1. Whether the discharge pleaded, being a discharge under the insolvent laws of the State of New York, supposing it to be valid in that State, would be available as a good defence to the action in this State.

[587]*5872. Whether the proceedings were so far conformable to the .aws of that State, as to render the discharge valid and available, were the'action now pending in that State.

Without reconsidering the vexed question of the constitutionality and effect of a State insolvent law, or recapitulating the authorities, we consider the case of Ogden v. Saunders, 12 Wheat. 213, as an authority for the proposition, that a State insolvent law, when no general law passed by the Congress of the United States establishing a uniform system of bankruptcy is in force, is not per se, and by force of the clause in the constitution of the United States vesting in Congress the power of passing such law, unconstitutional and invalid ; but that the law of a State providing for the discharge of an insolvent debtor, upon the surrender of his property, so far as it operates upon contracts made after such law, within such State, by citizens thereof then resident therein, and which by their terms are to be performed and executed within the limits of such State, is valid and binding upon such citizens, and that a discharge obtained by a citizen of such State under such a law, is a valid discharge.1 This proposition embraces the present case. It is founded on a contract made in New York after the passing of the insolvent law of that State, between citizens thereof, domiciled there, and by the terms thereof to be performed there. This particular action, indeed, is brought on a judgment rendered in this Commonwealth in 1823, but in looking into that judgment and the other evidence in the case, it is quite manifest, that when that suit was commenced and that judgment rendered, both parties were citizens of New York, and that the judgment was upon promises made and to be executed there. Although a judgment, to some purposes, is considered as a merger of the former, and as constituting a new cause of action, yet when the essential rights of parties are influenced by the nature of the original contract, the Court will look into the judgment for the purpose of ascertaining what the nature of such original cause of action was. Wyman v. Mitchell, 1 Cowen, 316. Any other decision would carry [588]*588the technical doctrine of merger to an inconvenient extent ana cause it to work injustice. If therefore the defendant has obtained a valid discharge in New York, that is, if all the proceedings have been such as to conform to the requisitions of the law of that State, so that it would have availed him as a valid discharge there, it must under the circumstances have the same effect in the courts of this State.

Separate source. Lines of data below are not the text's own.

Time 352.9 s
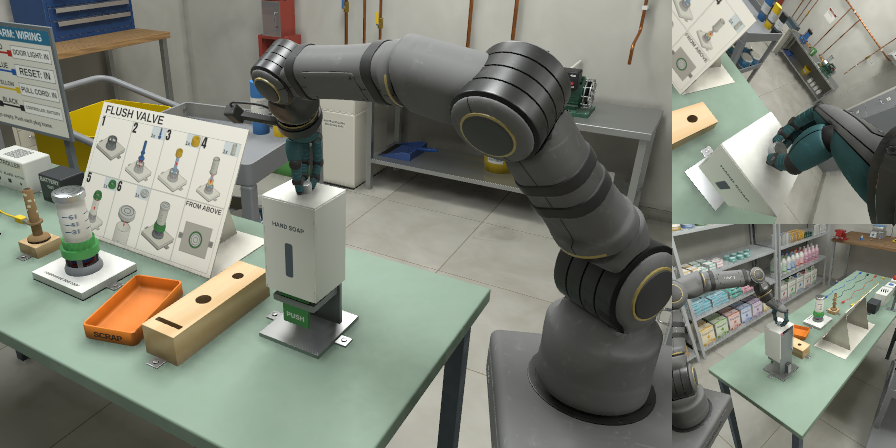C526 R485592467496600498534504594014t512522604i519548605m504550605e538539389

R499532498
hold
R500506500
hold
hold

2. In considering whether the proceedings set forth in the plea in the present case, are sufficient to effect a discharge of this debt in the State of New York, it may be proper to observe, that no question has been raised upon the sufficiency of the plea, in substance or form ; but the question is, whether the evidence adduced and laid before the jury was sufficient to support the plea, and the issues taken upon it. To this question the attention of the Court has been particular!} drawn.

It has been contended, that although the statute of New York is sufficient to determine what shall be deemed competent and legal evidence in the courts of that State, yet here we are necessarily to be governed by our own rules of evidence. But we think this position is not tenable. The question is, whether the contract was effectually discharged by the law of New York ; and the same reason, upon which it is established, that in this Commonwealth we are bound, in certain cases, to give effect to the local law, and hold a discharge under certain circumstances valid, renders it proper and necessary to give effect to a rule of evidence accompanying and making part of it, and providing for the mode of proving such discharge, without which, in many cases, the discharge itself would be unavailing. The New York statute of April 12, 1813, under which this discharge was obtained, as contained in the late revised code, provides that every discharge obtained in the manner therein stated, shall be recorded, and the original discharge, the record thereof or a true manuscript thereof, duly authenticated, shall be conclusive evidence of the proceedings and facts therein contained. Such being the effect of the discharge there, we think it must have the same effect here.1

[589]*589But in order to give it this effect, as the court or magistrate before whom these proceedings are had, exercise a special and .imited authority, and constitute a tribunal of inferior jurisdiction, it must appear that they had jurisdiction. And so it appears to be held in New York. Service v. Heermance, 1 Johns. R. 91 ; Frary v. Dakin, 7 Johns. R. 75 ; Roosevelt v. Kellogg, 20 Johns. R. 208 ; Wyman v. Mitchell, 1 Cow-en, 316.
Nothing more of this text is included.